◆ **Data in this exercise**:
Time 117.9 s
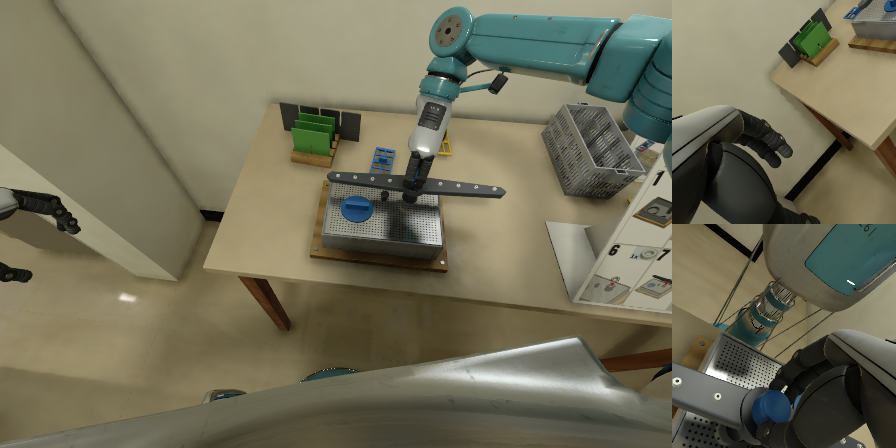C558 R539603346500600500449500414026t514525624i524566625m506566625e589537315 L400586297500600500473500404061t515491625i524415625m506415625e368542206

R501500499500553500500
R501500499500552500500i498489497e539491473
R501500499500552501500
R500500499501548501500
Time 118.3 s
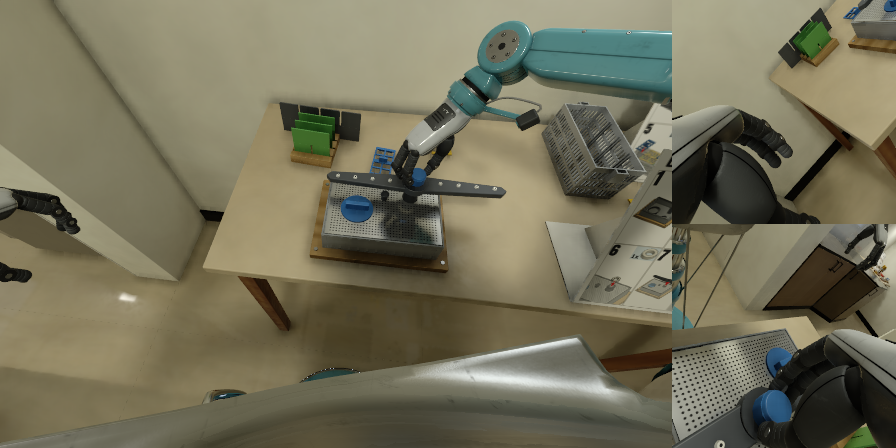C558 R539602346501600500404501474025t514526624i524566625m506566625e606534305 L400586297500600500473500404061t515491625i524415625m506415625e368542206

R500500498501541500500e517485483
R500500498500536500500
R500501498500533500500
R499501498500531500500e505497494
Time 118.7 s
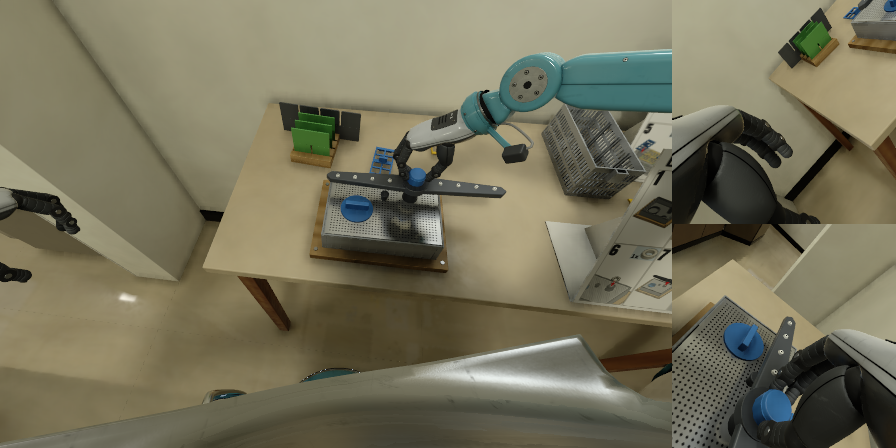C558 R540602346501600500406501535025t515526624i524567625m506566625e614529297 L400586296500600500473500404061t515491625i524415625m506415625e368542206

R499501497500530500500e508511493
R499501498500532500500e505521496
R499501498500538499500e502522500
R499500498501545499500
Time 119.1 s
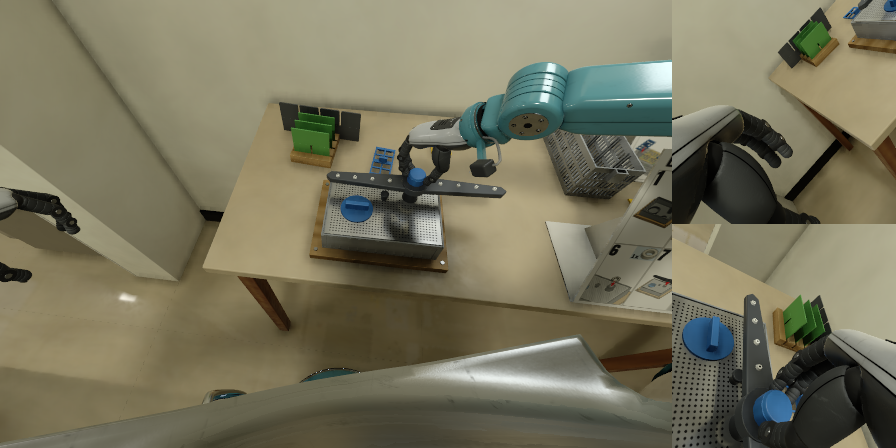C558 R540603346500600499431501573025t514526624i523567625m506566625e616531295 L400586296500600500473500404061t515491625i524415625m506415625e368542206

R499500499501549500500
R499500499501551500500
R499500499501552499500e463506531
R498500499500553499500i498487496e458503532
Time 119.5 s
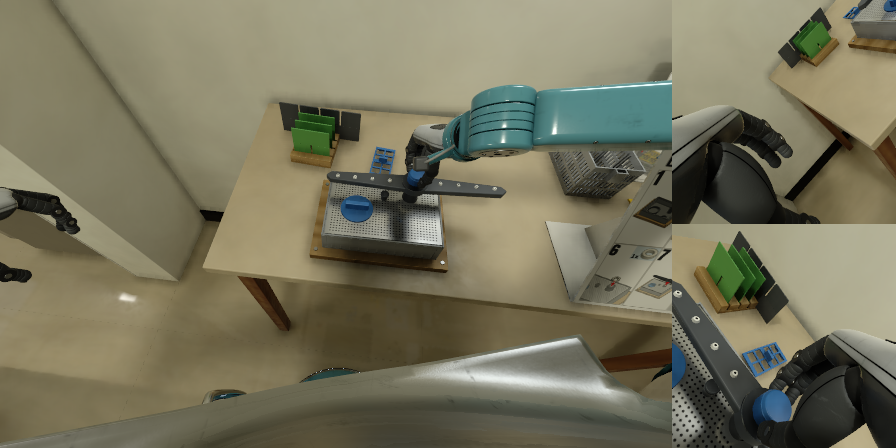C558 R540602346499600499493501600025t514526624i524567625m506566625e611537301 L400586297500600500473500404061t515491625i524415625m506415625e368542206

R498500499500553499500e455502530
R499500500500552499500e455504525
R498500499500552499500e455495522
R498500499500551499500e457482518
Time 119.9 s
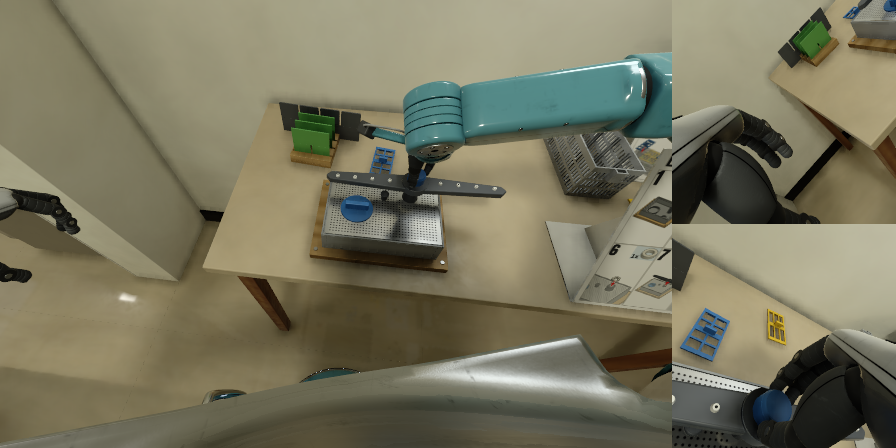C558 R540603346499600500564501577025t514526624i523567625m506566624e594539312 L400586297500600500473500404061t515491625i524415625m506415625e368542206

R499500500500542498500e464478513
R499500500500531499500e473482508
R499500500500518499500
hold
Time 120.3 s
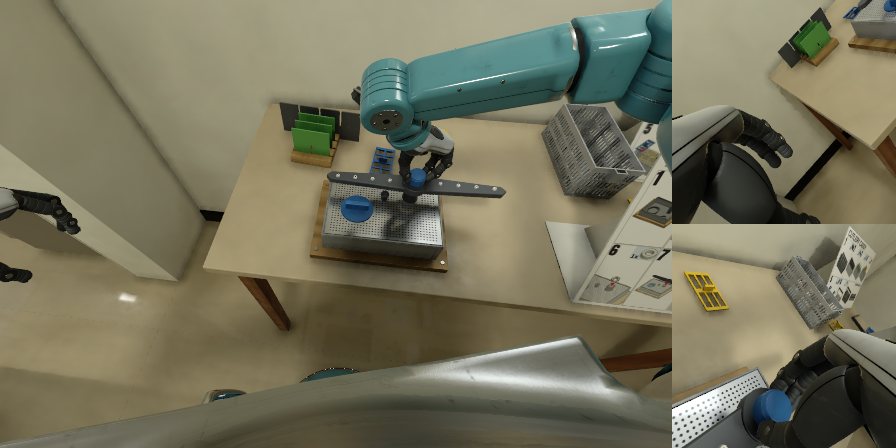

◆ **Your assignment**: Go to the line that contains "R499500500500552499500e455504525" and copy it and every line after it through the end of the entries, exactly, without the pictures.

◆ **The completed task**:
R499500500500552499500e455504525
R498500499500552499500e455495522
R498500499500551499500e457482518
Time 119.9 s
C558 R540603346499600500564501577025t514526624i523567625m506566624e594539312 L400586297500600500473500404061t515491625i524415625m506415625e368542206

R499500500500542498500e464478513
R499500500500531499500e473482508
R499500500500518499500
hold
Time 120.3 s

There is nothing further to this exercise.